This manual was (and still is) written during and after rebuilld and work on three Porsche 356 series cars. The 'lucky' ones bearing the chassi #'s 105905, 110020 & 201042. The first one being a late T-2 '58 1600N, the next an early T-5 '59 1600S, and some information come from restoration of a '61 T-5 1600S Karmann Hardtop.

'58 356A '59 356B '62 356B

Even though people restore 356's for amounts high enough to buy a decent home in my part of the world, Norway that is, I have taken quite another approach when it come to restoring 356's.

I have no magical formula on how to win the Manhattan trophy with a 10k car though, this is all about rebuillding and restoring correct, and for fun. It is not much more work to do it right!

Be prepared to learn, don't have any fixed time limits, and work when you feel like it.

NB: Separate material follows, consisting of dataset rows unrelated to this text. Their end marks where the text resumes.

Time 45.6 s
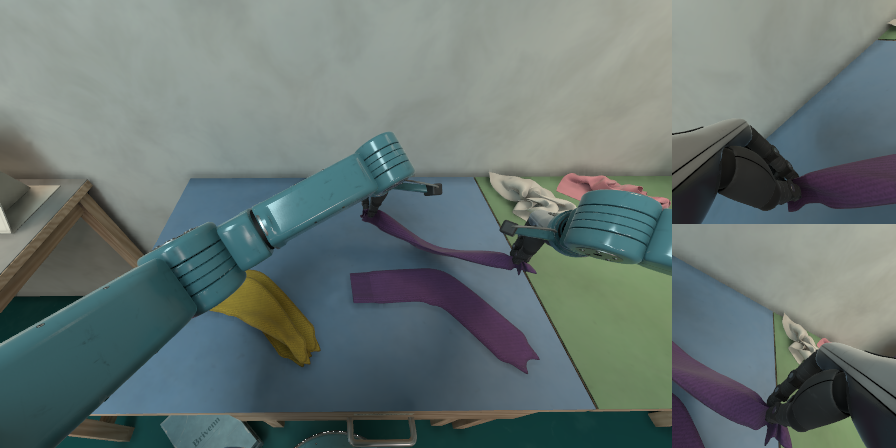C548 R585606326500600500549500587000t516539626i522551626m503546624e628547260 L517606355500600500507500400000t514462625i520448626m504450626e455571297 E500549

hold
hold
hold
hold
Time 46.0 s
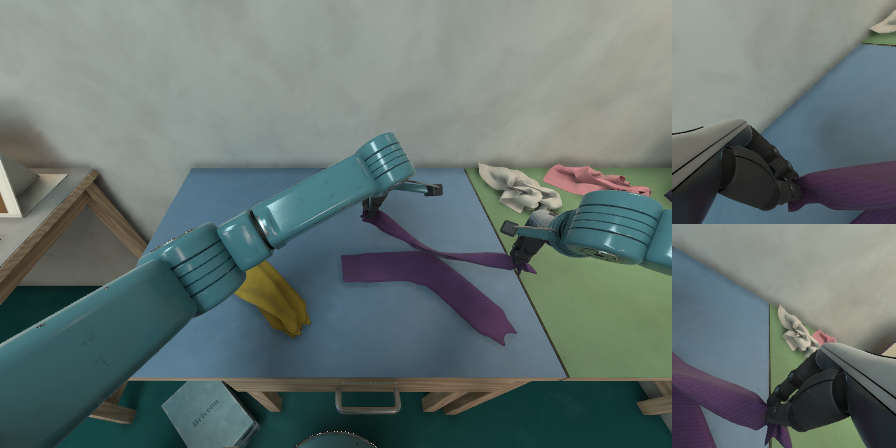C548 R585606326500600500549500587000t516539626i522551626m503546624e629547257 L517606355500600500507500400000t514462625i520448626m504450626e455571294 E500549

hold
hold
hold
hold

Since I've been very concerned about cost effectivness contra quality, this manual could as well be called 'The poor mans 356 chassi repair manual'.

The Porsche 356 series of cars were really the first vehicles to carry the Porsche badge. The model was designed in the late 40's, much of the idea's inherited from the Volskwagon project. The first 50 or so cars were assembled in a shed in Gmud, Austria. These were buillt from aluminum, which was much easier to get hold of after the war. Steel was in short, even Jaguar's new XK 120 came with an aluminum body the first year of production. (1949) By late 1950 the production site was relocated to Stuttgart, bodies were built in steel now, and this together with the positive reception of the 356 made the production take off.

Working with aluminum is quite different from working with steel, since aluminum 356's are scarce, and the fact that I never worked with aluminum body panels give that this manual only applies to the steel cars. However a lot of the descriptions, and methods can be applied, it is basically the the welding technique that gets different when working with aluminum.

Production figures, model changes.

During the 356's 15+ years of production, it was almost constantly developed. But the basics were intact, and on the chassi side there really was no big changes. Well, at least almost that is. A total of just over 75000 cars were made, and reasonable estimates indicate that about 20-30 percent of these is either on the road today or under restoration.

The 356's strong monocoque.

The basic structure of the 356 is a very strong monocoque, with the outer body panels welded to it. This makes for a very stiff car, but has clear disadvantages when it come to chassis repair. No real easy way to change your front fender here.